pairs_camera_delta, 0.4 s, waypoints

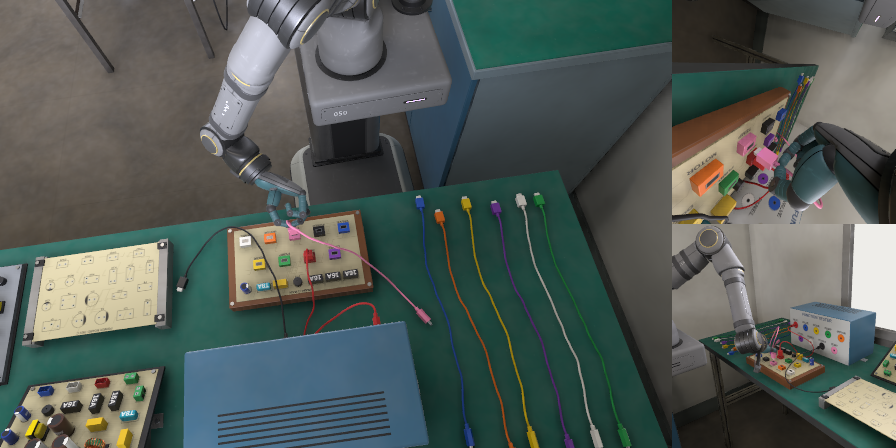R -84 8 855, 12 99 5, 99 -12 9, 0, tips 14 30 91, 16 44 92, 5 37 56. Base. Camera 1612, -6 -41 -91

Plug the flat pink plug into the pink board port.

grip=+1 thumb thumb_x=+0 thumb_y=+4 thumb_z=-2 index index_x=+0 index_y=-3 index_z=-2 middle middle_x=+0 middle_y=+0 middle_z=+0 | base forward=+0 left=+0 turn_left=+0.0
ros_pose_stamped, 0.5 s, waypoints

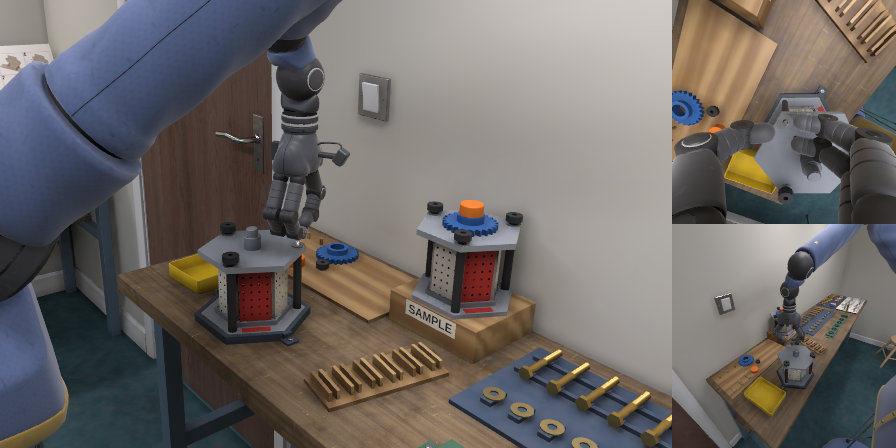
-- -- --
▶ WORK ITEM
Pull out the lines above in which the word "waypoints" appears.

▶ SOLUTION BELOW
pairs_camera_delta, 0.4 s, waypoints
ros_pose_stamped, 0.5 s, waypoints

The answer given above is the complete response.